今年は初のファンミーティングを開催し、ゆるキャラグランプリにぼんちネコが参加するなど、従来にない取り組みを進める。今年は親会社がNHK「まんぷく」で脚光を浴びる中、8月にはぼんち揚チキンラーメン味が評判よく、11月にはラーメンパックにそっくりの5パック商品も投入し、話題性を高めている。

関東では天乃屋が、歌舞伎揚に次ぐ柱として「古代米煎餅」などつぶつぶ系がヒットとなり、コンビニ向けもち麦商品の投入も相まって好調に推移する。前年度8月期決算も数%の上乗せとなった。現在、福島に新工場・矢吹工場を建設着工に入り、さらに生産能力を高めるべく多額の投資も行っている。
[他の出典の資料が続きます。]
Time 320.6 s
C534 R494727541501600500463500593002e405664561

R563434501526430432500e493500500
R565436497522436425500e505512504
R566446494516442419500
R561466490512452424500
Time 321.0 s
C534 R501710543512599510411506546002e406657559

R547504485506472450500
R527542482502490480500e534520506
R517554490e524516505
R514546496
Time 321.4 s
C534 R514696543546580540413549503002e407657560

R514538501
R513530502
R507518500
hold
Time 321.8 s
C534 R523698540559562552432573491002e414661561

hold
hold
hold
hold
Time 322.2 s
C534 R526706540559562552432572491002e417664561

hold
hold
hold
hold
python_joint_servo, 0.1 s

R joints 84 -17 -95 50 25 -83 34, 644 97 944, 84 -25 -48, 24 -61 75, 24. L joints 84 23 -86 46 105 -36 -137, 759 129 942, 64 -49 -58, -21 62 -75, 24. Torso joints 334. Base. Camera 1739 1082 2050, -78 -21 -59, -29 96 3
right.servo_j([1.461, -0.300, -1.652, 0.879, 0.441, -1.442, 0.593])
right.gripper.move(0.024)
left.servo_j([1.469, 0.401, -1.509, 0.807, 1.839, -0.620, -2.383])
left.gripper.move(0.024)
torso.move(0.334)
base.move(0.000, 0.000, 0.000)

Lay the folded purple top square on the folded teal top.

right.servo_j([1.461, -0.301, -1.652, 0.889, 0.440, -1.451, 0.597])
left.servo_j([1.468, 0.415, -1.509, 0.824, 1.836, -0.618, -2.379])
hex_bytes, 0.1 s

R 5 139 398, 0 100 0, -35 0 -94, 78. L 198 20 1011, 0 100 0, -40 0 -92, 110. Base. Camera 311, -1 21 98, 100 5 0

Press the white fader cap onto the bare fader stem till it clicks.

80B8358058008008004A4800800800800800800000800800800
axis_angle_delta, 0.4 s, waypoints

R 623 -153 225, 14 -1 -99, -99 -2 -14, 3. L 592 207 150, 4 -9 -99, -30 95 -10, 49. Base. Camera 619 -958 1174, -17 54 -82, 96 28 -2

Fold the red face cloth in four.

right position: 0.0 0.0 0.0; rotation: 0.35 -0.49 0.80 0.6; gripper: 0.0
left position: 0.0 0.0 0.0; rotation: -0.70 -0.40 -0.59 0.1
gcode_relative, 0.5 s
金吾堂製菓は昨年7月に厚焼の1枚減量を他社に先駆けて実施したため、今年度上期は売上げが減少したが、下期に入ってから回復している。オリーブはこれまで大きく伸びた反動による影響を受けているが、発売5年となるほろほろ焼きが成長している。トータルでは前年度は前年並みで着地した。

このように各社各様の取り組みを行っているが、全体的に物流費や資材費、人件費などが上昇し、メーカー収益を圧迫している状況はどこも同じである。コスト上昇分は一部メーカー・製品で減量値上げなどを実施しているが、今後も製品価格に反映していくことが大きな課題である。

さらに米菓の場合、主原料であるコメについても、特定米穀はやや落ち着いてきたが、加工用米は30年産価格が26年産と比べて3割アップとなり厳しい環境は依然として続いている。米菓原料米の安定的な確保が米菓メーカーにとって最大の課題であり、全国米菓工業組合でも加工用米の生産促進を図るための活動に取り組んでいる。